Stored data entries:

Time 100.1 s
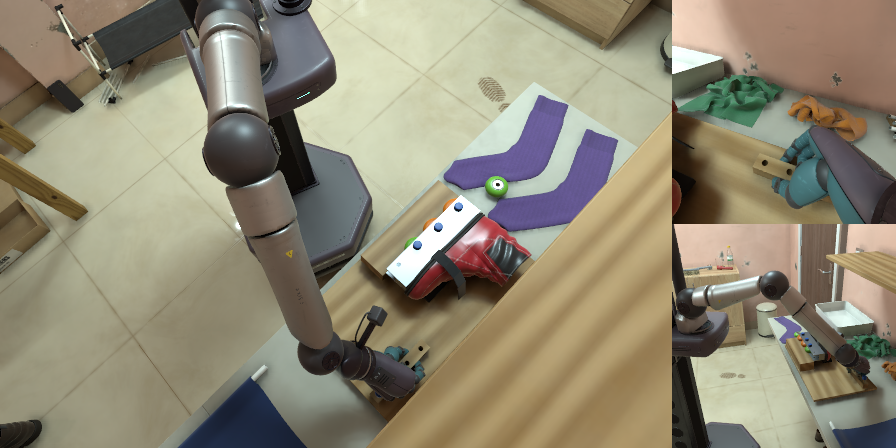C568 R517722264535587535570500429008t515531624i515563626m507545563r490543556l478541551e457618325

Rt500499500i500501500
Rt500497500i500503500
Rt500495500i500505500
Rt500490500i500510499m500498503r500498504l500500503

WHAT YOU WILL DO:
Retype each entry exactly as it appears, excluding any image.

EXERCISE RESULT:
Time 100.1 s
C568 R517722264535587535570500429008t515531624i515563626m507545563r490543556l478541551e457618325

Rt500499500i500501500
Rt500497500i500503500
Rt500495500i500505500
Rt500490500i500510499m500498503r500498504l500500503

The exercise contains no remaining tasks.